João Pedro Matos

Tesouros da Música Portuguesa

Jorge Fernando, sensibilidade e paixão

O nome de Jorge Fernando é sinónimo de renovação da música portuguesa, trazendo uma evolução qualitativa para uma considerável quantidade de intérpretes que o têm acompanhado ao longo do seu percurso. Completa agora quarenta anos de carreira, marcada pela paixão por aquilo que faz, independentemente do êxito alcançado.

Não obstante, muitos continuam a ignorar que foi Jorge Fernando que compôs fados tão emblemáticos como são Os Búzios, Chuva, Leva-me aos Fados ou Boa Noite Solidão, o que o torna num dos mais importantes escritores de canções da sua geração. Curiosamente, começou a sua carreira no futebol, tendo chegado a internacional júnior.

Mas o apelo da noite e da música foi mais forte, porque o seu avô chegara a acompanhar Amália nas noites de Lisboa. Foram as suas raízes que o levaram a seguir Fernando Maurício e depois a própria Amália com quem trabalhou, quando recebeu o convite para substituir um dos músicos da lendária cantadeira.

E foi com Amália que ele tirou, segundo as suas próprias palavras, um curso superior, depois de ter feito a quarta classe com Fernando Maurício.

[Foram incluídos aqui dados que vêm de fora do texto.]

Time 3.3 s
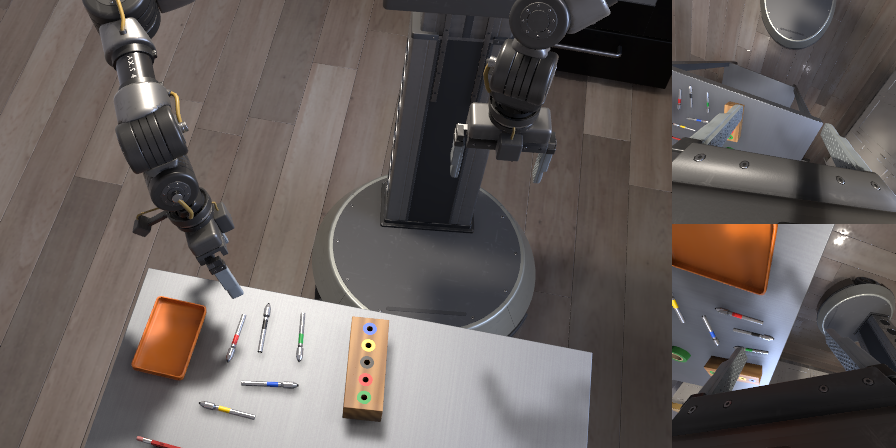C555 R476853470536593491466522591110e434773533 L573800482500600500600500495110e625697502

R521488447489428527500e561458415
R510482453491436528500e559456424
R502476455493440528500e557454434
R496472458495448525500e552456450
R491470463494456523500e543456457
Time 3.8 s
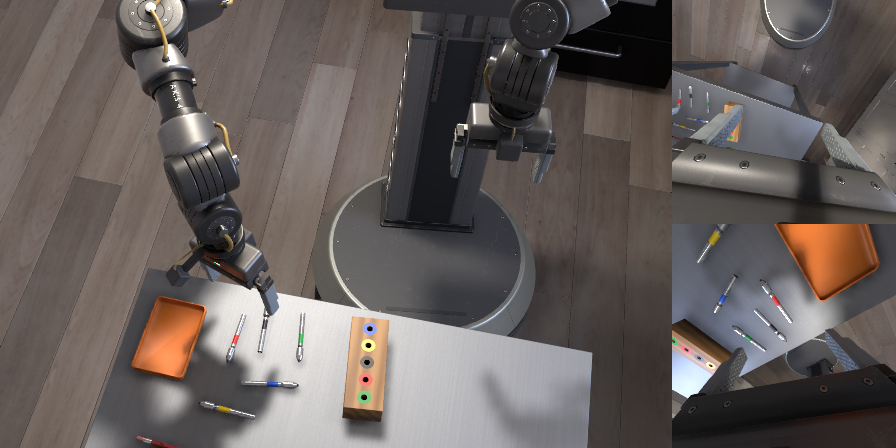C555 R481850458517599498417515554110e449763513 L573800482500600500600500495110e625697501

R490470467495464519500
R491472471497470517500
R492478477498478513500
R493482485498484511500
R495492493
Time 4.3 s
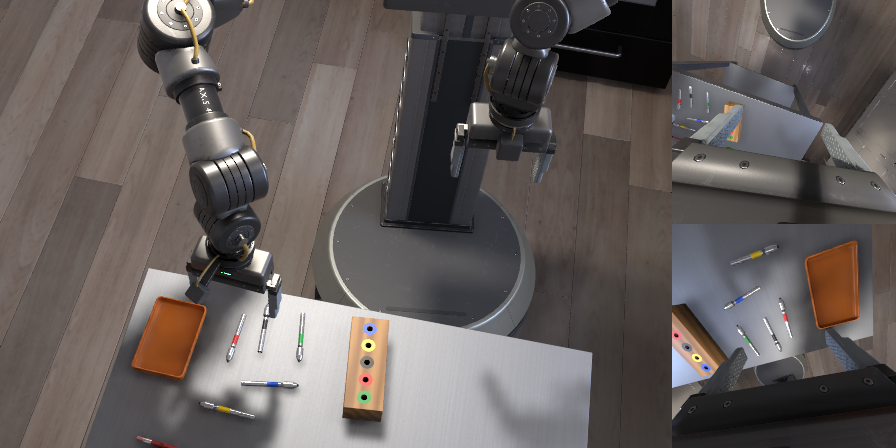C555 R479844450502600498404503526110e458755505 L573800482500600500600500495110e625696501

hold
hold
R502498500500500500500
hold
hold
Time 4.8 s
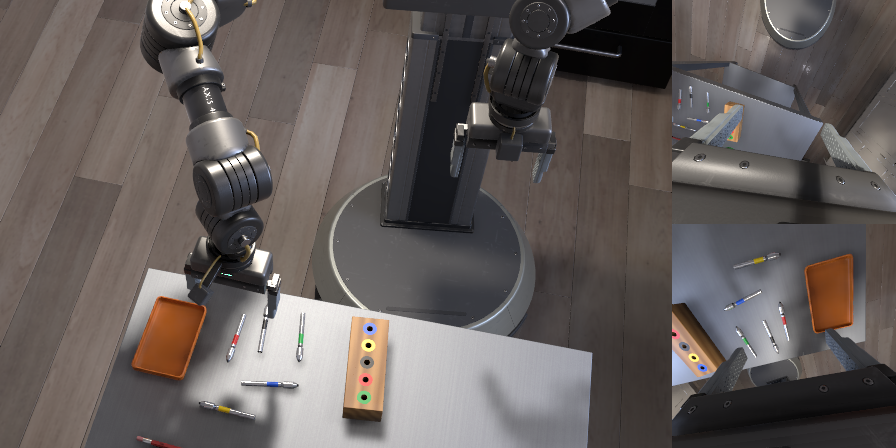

Amália incentivou-o a começar uma carreira a solo, porque vislumbrou nele talento para ser um grande fadista. Depois de algumas tentativas de triunfar no mundo da canção, como foram a sua participação no Festival RTP e no Festival OTI, lança em 1989 o seu primeiro disco de fados intitulado Boa Noite Solidão.

Nele colaboram Fernando Maurício, Maria da Fé e José Manuel Barreto. O disco inclui os temas Quem Vai ao Fado, Senhora Minha, Pode ser Saudade, Trigueirinha, Pátria, Lágrima, A Voz Mais Perto De Mim, Maria da Vila, A Hora do Profeta e Boa Noite Solidão. Este permanece, sem qualquer dúvida, como um dos álbuns de fado mais importante de todos os tempos.

Após ter lançado o disco de 1993 de seu nome Oxalá, três anos depois é o primeiro músico em Portugal que tem o atrevimento de incluir uma bateria no acompanhamento de um fado, muito antes de Ana Moura o ter feito em Desfado. Mas é precisamente para Ana Moura que produz os discos Guarda-me a Vida na Mão, Aconteceu, Para Além da Saudade, e Leva-me aos Fados, respetivamente de 2003, 2004, 2007 e de 2009. Quanto à sua carreira a solo, destacam-se os álbuns Vida de 2009 e Chamam-lhe Fado de 2012.

No primeiro conta com as participações de Fábia Rebordão, Ana Moura, Sam the Kid, Daniel de Bonaventura, Lúcio Dalla e com Amália Rodrigues numa arrepiante interpretação do tema Vida, que se tornou numa das suas derradeiras gravações, efetuada em casa da fadista em 1996 quando esta já se encontrava gravemente doente.

No segundo participam os Expensive Soul, Fausto, os Nu Soul Family e Guilherme Banza. Já no disco Memória do Fado, havia contado com as colaborações de Egberto Gismonti e Toninho Horta e, dois anos antes deste trabalho, em 2003, o seu mérito como compositor, autor e cantor, e descobridor de novos talentos, foi reconhecido internacionalmente pela cidade italiana de Recanati. Assinou também extraordinários duetos, como é o caso de Lágrima (fado da autoria de Amália) que ele interpretou de forma magistral com Argentina Santos.

Para comemorar os seus quarenta anos de carreira, acaba de publicar novo trabalho de originais, que foi batizado De Mim Para Mim, álbum onde se destaca o tema Estranhamente. A estranha sina de Jorge Fernando de manter-se sempre na margem da indústria da música e no entanto de ser um dos nomes mais notáveis do fado, é de alguém que faz o seu trabalho com paixão, altruísmo, sempre a pensar nos outros e ajudar com uma mão amiga.

Aos sessenta e um anos permanece fiel a si próprio, aquele que já foi agraciado com a comenda da Ordem do Infante D. Henrique, mas que não esquece as agruras e as dificuldades que a vida lhe obstou, nem das suas origens humildes. Bem haja.